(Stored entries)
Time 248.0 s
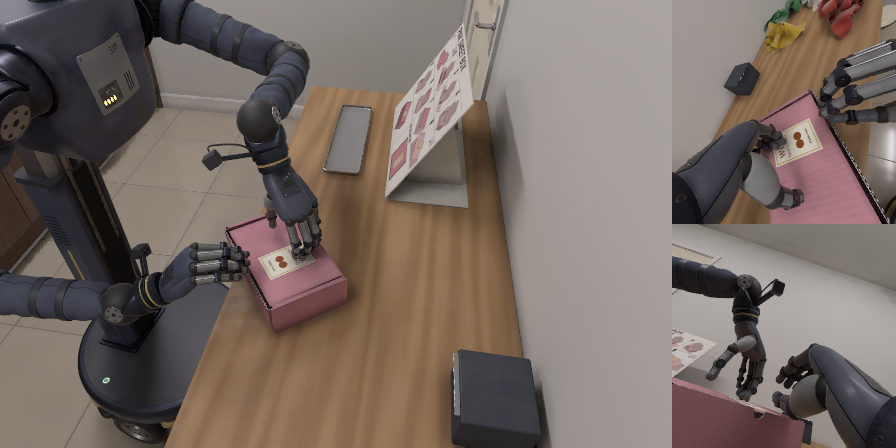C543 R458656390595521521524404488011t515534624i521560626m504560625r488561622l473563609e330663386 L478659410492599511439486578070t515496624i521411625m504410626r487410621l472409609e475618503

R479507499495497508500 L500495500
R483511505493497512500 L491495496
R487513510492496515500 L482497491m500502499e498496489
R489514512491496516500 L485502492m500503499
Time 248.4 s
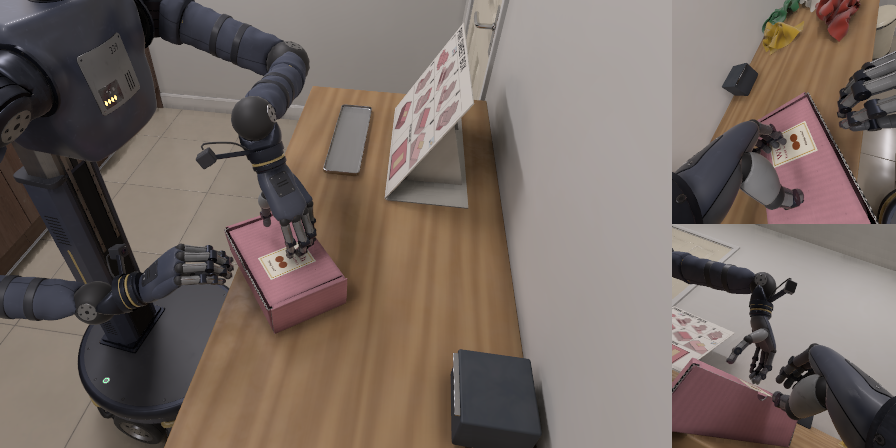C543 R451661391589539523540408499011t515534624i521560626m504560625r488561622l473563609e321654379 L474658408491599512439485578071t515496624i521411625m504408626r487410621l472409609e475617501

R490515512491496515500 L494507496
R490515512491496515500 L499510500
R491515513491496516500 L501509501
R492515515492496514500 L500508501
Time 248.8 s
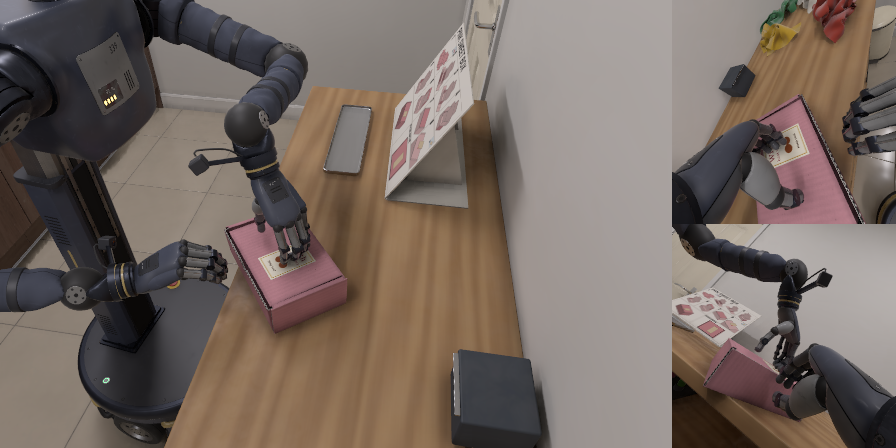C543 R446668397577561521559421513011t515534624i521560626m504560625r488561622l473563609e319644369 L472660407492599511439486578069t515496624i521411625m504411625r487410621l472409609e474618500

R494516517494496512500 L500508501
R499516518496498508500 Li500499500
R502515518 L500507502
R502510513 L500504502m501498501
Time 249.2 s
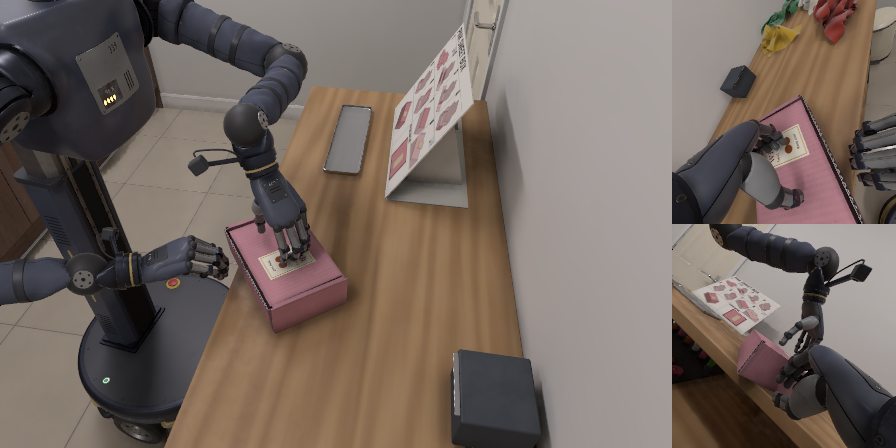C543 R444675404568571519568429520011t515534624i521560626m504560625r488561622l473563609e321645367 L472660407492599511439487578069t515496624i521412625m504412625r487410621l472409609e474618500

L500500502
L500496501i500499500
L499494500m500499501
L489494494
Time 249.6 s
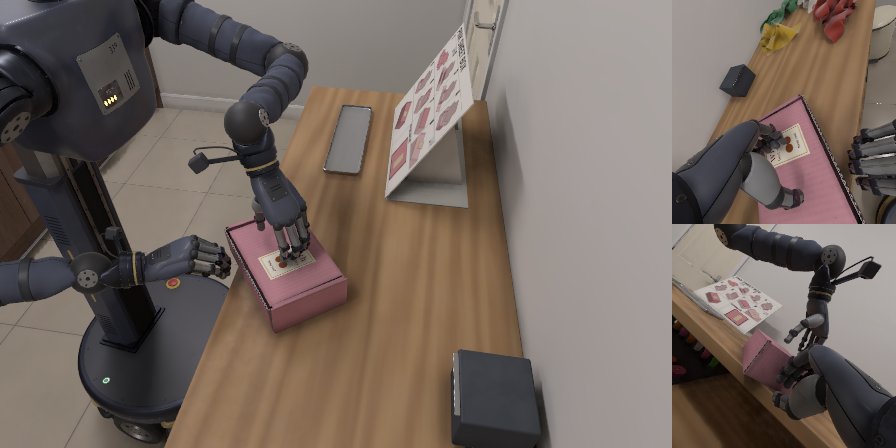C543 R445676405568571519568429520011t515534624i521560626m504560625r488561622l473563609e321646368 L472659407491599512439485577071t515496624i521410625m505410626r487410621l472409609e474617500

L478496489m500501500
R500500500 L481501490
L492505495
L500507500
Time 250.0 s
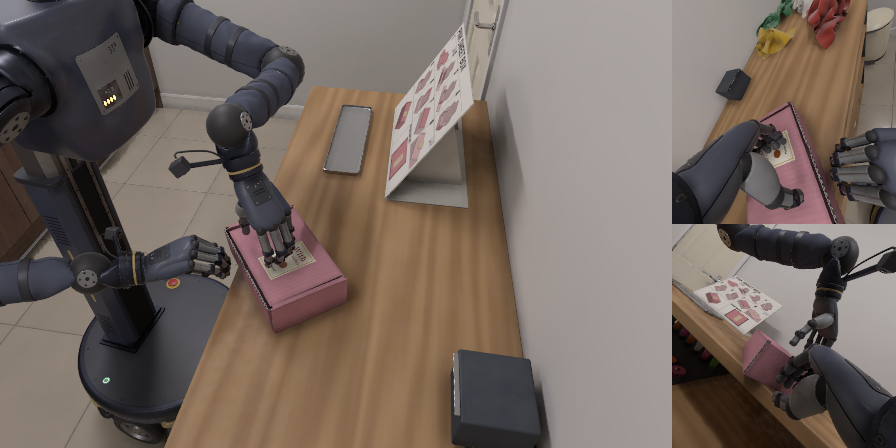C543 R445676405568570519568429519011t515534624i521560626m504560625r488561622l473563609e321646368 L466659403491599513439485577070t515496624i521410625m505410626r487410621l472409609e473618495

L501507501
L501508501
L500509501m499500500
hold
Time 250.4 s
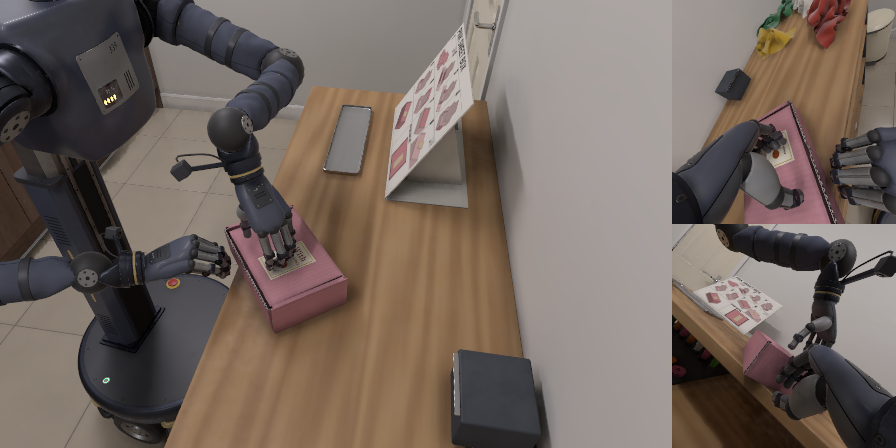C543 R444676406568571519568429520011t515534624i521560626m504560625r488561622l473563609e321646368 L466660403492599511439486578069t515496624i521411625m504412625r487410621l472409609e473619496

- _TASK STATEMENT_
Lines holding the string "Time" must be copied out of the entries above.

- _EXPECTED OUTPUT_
Time 248.0 s
Time 248.4 s
Time 248.8 s
Time 249.2 s
Time 249.6 s
Time 250.0 s
Time 250.4 s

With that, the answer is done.